What fans need to know
Dates, venues, age rules, and a few planning tips can make or break your weekend. Here’s the snapshot:
- Dates: Thursday 28 to Saturday 30 August 2025
- Location: Torquay, with The Foundry as the main site and additional grassroots venues nearby
- Headline news: Bob Vylan tops the new Thursday bill; Static Dress and Cancer Bats also set for that day
- Format: More than 45 artists across punk, hardcore, emo, metal, and alternative sounds
- Age policy: Over-14s only for entry
- Tickets: On sale now, following the lineup announcement
Because this is a multi-venue setup, plan for movement. Set-time clashes are part of the game, so circle your must-see acts and leave space to wander. The best moments at this kind of festival often happen in the middle slot at a smaller room, where a band you’ve only streamed once suddenly owns the night. Comfortable shoes and a quick route between venues help more than you think.
Travel is straightforward. Torquay has rail links through the South West, and once you’re in town, the festival footprint is compact enough to walk between most spots. Accommodation tends to tighten as August approaches, so booking early is smart if you’re traveling in. If you’re local, keep an eye on last-train times or share rides—Thursday’s new finish will push more people into late-night exits.
Safety and access are treated like basics, not add-ons. Indoor festivals mean standard entry checks and venue teams that know their rooms. If you need step-free access or a quiet space to reset, ask at the door; smaller venues are used to working case by case and can often help on the spot. Ear protection is a good idea for anyone planning three straight days of high volume.

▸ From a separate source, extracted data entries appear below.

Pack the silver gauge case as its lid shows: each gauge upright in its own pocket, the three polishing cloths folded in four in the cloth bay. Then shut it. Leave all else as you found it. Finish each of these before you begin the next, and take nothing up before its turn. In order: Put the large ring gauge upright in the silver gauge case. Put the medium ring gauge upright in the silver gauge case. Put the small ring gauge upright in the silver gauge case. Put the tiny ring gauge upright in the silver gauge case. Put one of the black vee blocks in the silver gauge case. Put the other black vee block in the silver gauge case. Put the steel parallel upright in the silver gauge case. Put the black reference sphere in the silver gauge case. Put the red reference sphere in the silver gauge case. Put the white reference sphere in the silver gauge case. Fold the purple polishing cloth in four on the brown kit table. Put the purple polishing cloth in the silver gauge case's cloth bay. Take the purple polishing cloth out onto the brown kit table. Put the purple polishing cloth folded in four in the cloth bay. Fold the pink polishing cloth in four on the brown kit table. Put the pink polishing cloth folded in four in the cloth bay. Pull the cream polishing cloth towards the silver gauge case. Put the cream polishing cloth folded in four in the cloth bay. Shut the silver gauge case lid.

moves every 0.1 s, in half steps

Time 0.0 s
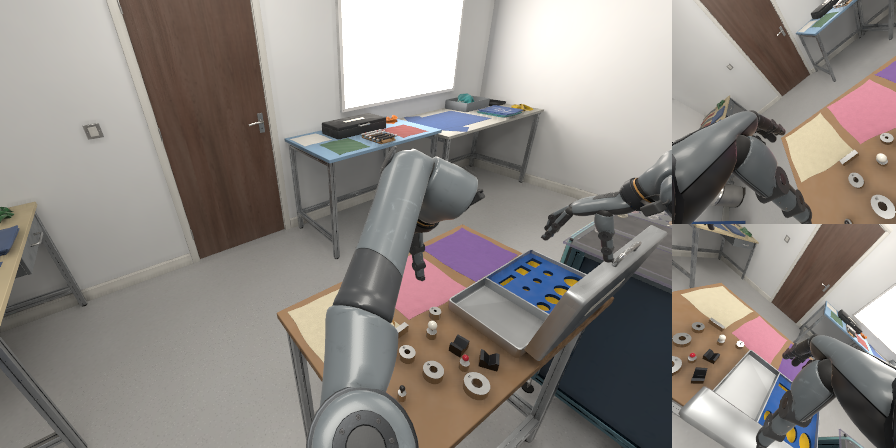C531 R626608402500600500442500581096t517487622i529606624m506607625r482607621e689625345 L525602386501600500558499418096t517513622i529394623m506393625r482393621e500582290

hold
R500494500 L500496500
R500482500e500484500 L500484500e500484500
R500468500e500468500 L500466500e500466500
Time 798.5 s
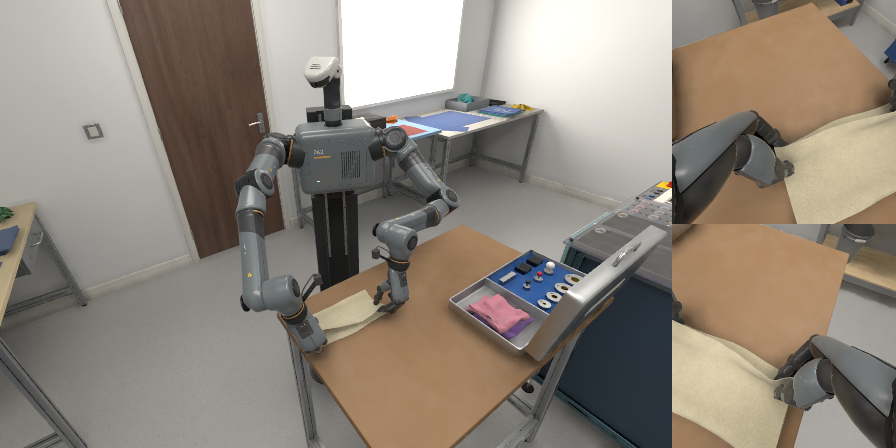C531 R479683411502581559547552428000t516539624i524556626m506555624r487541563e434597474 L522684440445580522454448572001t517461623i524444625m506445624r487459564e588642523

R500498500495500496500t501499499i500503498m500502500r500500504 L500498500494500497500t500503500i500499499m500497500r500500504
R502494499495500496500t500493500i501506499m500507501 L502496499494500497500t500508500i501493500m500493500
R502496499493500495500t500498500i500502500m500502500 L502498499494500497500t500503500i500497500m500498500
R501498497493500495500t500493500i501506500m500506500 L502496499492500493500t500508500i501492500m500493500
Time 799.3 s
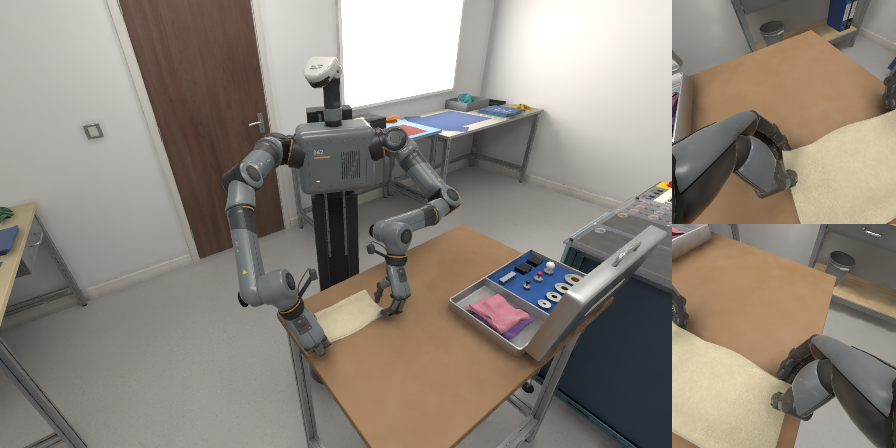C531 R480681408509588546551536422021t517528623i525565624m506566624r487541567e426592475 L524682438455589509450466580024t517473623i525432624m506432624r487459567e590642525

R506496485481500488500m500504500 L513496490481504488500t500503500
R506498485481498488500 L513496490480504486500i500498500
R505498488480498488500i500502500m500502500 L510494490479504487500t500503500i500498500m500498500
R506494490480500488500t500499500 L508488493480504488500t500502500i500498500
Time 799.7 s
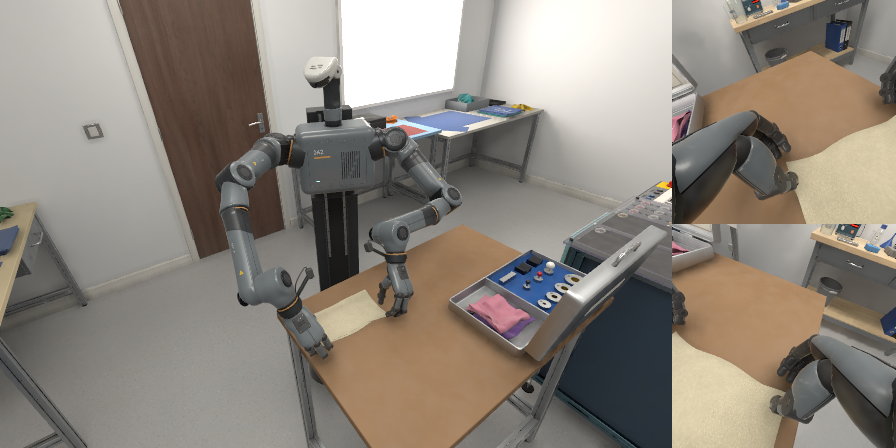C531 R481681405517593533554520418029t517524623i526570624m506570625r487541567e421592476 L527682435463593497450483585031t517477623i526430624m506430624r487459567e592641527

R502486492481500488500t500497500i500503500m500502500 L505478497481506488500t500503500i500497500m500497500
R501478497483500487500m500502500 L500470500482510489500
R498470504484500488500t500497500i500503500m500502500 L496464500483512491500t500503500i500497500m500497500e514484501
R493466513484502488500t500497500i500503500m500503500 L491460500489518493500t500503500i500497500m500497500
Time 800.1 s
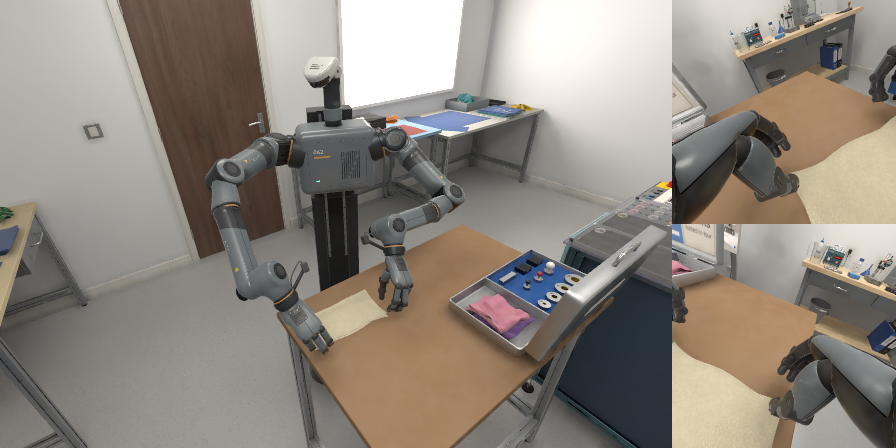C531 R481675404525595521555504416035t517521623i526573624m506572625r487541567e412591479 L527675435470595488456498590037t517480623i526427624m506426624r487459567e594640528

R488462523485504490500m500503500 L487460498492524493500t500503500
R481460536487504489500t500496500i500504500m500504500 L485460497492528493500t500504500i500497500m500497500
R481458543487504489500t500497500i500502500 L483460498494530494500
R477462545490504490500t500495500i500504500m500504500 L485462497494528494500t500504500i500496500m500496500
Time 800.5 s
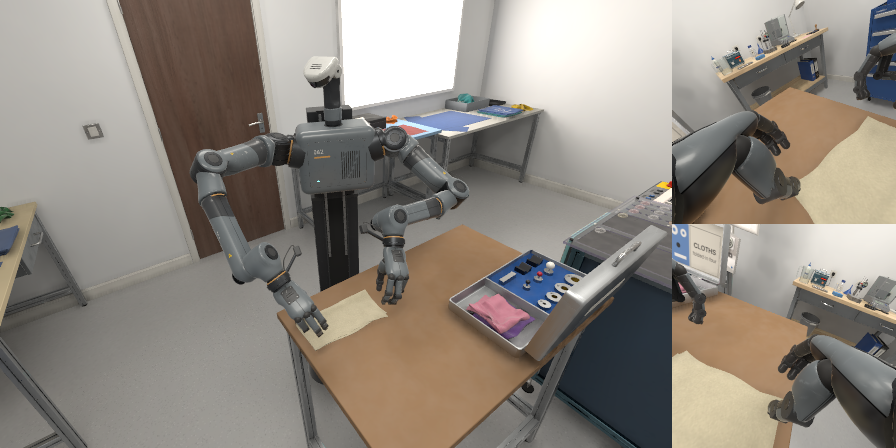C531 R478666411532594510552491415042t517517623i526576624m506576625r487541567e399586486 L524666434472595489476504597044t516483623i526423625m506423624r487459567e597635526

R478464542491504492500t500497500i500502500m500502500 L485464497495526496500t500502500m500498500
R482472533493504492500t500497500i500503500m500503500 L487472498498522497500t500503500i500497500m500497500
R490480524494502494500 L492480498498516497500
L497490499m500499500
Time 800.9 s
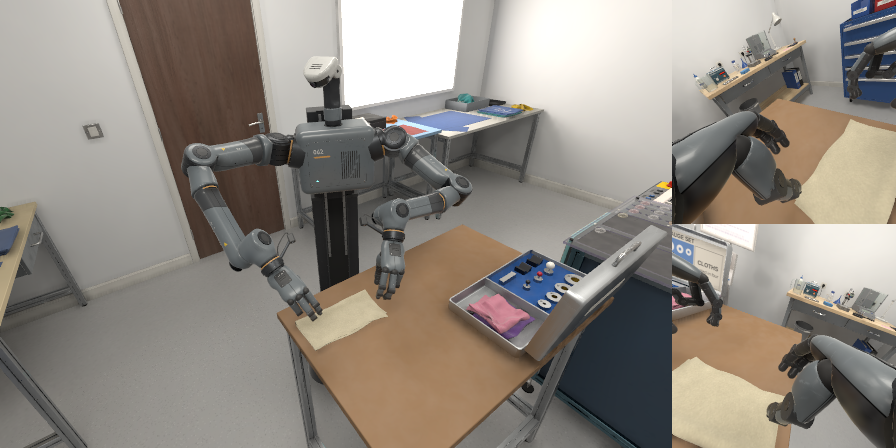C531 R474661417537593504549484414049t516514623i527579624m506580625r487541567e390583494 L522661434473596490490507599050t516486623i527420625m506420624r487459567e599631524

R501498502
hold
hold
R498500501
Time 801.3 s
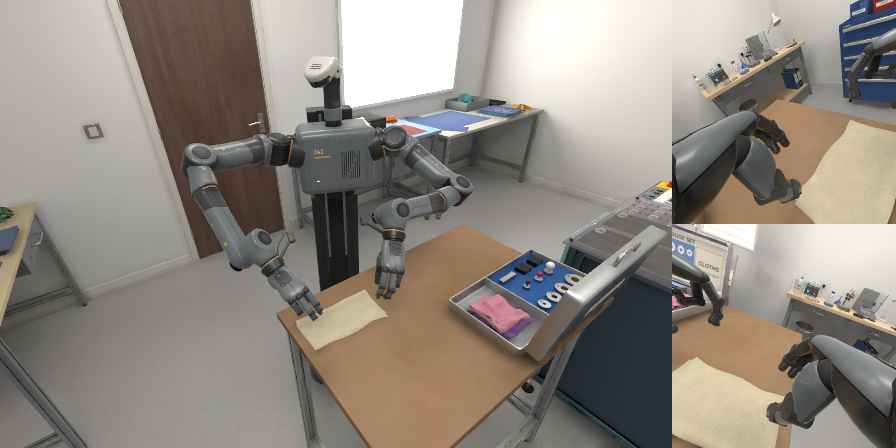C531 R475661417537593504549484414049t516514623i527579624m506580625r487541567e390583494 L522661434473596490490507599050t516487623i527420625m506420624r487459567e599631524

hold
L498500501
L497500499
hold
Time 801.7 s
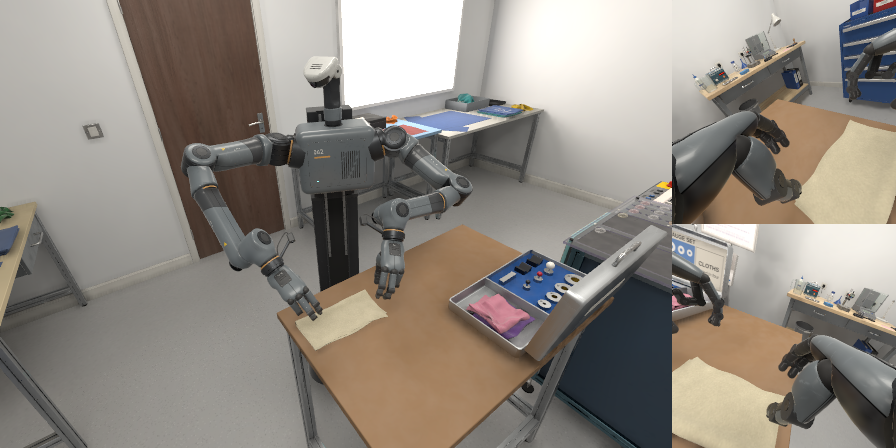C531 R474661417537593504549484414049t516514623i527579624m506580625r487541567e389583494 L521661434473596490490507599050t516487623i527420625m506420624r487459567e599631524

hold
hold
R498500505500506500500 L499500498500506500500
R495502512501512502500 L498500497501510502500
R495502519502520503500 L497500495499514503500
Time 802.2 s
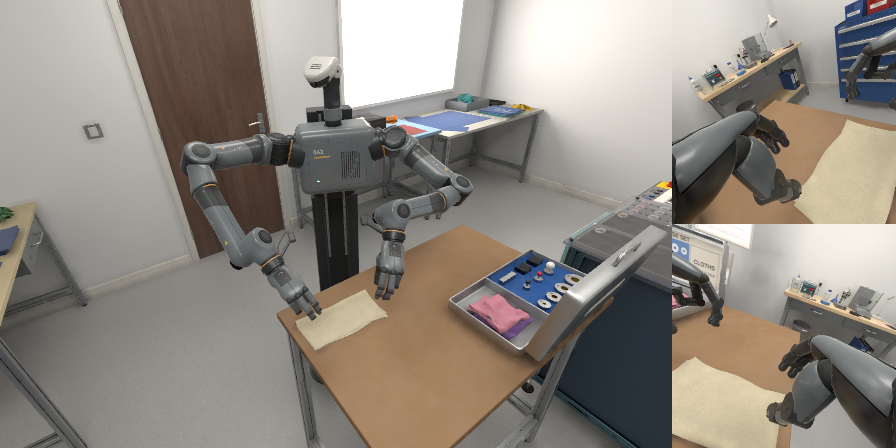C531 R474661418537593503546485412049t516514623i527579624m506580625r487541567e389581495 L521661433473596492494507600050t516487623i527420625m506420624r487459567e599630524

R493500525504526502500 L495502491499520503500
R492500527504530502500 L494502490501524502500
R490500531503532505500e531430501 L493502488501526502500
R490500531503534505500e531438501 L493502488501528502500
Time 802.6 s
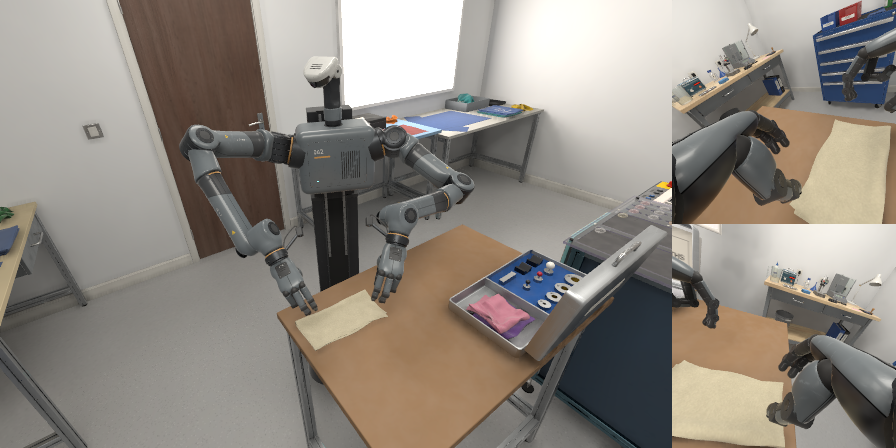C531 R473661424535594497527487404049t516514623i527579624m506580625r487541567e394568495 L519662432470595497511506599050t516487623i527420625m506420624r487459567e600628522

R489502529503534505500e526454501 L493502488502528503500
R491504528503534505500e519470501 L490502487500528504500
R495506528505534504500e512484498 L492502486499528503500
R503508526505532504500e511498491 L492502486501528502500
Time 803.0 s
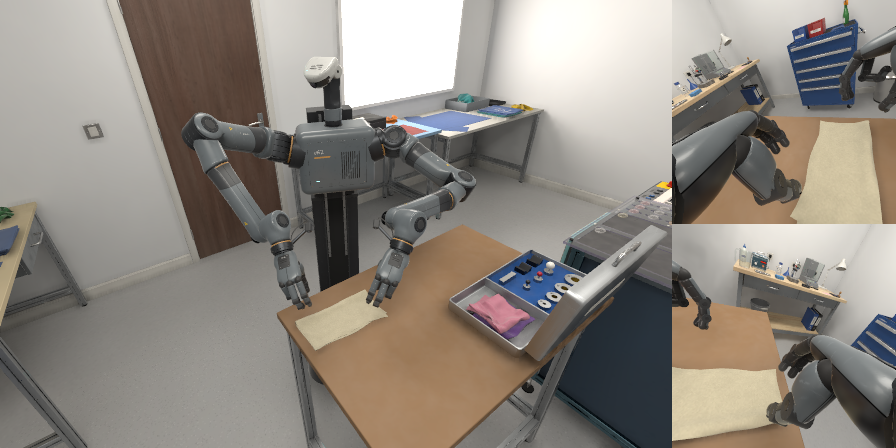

Economically, the extra day matters. A Thursday launch spreads crowds and spending into the shoulder of the weekend. For Torquay, that means fuller bars and restaurants on a night that’s usually quieter once summer holidays start to taper. For artists, it means more stage time across the bill and room for different sounds without cramming them all into two days.
For fans, the appeal is simple. Thursday offers a big-tent version of alternative music with a political edge and a party spirit. Friday and Saturday lean heavier for the pit regulars. Across all three, the through-line is intimacy: bands shoulder-to-shoulder with the crowd, short changeovers, and that pulse you only get when a room is packed not with casuals, but people who care.
If you’re building your plan around highlights, start with Bob Vylan’s Thursday set as the tone-setter. Add Static Dress for the shape-shifting, post-hardcore theatrics, and pencil in Cancer Bats for riff-fueled release. Then leave gaps. Burn It Down has a habit of throwing up a surprise mid-card moment that becomes your weekend story.
A few practical pointers go a long way: bring a refillable bottle, take breaks between the loudest sets, and don’t skip the earlier slots—newer bands often go hardest to win the room. Merch tables are tight and move quickly in smaller venues, so if you see something you want, buy it before the headliners hit. And if you’re under 18, carry ID; door checks are routine.
What’s different this year is the scale without the sprawl. Three days give the festival breathing room to book more styles without blurring the identity it’s built since 2018. Keeping it indoors keeps the sound sharp and the schedule on time. For the South West, which rarely gets first dibs on national headlines, it’s a rare chance to see a buzzed-about act lead a coastal town’s biggest alternative weekend.
Put simply, Torquay is getting louder, earlier, and for longer. Bob Vylan will kick the door open on Thursday. The rest of the weekend will test the hinges.